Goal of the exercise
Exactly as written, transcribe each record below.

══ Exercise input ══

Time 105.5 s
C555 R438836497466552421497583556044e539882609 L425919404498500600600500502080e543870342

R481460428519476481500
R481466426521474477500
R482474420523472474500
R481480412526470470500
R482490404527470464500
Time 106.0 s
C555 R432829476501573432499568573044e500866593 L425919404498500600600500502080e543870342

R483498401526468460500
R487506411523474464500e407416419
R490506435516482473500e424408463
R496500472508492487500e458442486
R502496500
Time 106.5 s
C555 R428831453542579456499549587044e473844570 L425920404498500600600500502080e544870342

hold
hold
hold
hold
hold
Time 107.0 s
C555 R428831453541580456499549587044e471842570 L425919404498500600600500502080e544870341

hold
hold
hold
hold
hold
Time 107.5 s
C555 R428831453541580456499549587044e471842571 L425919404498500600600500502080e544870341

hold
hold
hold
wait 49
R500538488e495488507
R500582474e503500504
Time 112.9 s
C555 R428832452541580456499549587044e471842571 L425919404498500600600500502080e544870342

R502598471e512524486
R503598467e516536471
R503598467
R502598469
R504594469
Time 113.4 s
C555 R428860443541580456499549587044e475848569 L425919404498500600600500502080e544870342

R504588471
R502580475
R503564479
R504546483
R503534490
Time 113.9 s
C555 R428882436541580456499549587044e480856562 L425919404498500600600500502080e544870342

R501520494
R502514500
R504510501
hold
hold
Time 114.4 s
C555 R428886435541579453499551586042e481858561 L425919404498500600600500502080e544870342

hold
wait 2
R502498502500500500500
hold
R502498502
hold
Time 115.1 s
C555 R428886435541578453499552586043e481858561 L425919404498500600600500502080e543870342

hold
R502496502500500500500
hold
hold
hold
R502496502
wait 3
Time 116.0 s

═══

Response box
Time 105.5 s
C555 R438836497466552421497583556044e539882609 L425919404498500600600500502080e543870342

R481460428519476481500
R481466426521474477500
R482474420523472474500
R481480412526470470500
R482490404527470464500
Time 106.0 s
C555 R432829476501573432499568573044e500866593 L425919404498500600600500502080e543870342

R483498401526468460500
R487506411523474464500e407416419
R490506435516482473500e424408463
R496500472508492487500e458442486
R502496500
Time 106.5 s
C555 R428831453542579456499549587044e473844570 L425920404498500600600500502080e544870342

hold
hold
hold
hold
hold
Time 107.0 s
C555 R428831453541580456499549587044e471842570 L425919404498500600600500502080e544870341

hold
hold
hold
hold
hold
Time 107.5 s
C555 R428831453541580456499549587044e471842571 L425919404498500600600500502080e544870341

hold
hold
hold
wait 49
R500538488e495488507
R500582474e503500504
Time 112.9 s
C555 R428832452541580456499549587044e471842571 L425919404498500600600500502080e544870342

R502598471e512524486
R503598467e516536471
R503598467
R502598469
R504594469
Time 113.4 s
C555 R428860443541580456499549587044e475848569 L425919404498500600600500502080e544870342

R504588471
R502580475
R503564479
R504546483
R503534490
Time 113.9 s
C555 R428882436541580456499549587044e480856562 L425919404498500600600500502080e544870342

R501520494
R502514500
R504510501
hold
hold
Time 114.4 s
C555 R428886435541579453499551586042e481858561 L425919404498500600600500502080e544870342

hold
wait 2
R502498502500500500500
hold
R502498502
hold
Time 115.1 s
C555 R428886435541578453499552586043e481858561 L425919404498500600600500502080e543870342

hold
R502496502500500500500
hold
hold
hold
R502496502
wait 3
Time 116.0 s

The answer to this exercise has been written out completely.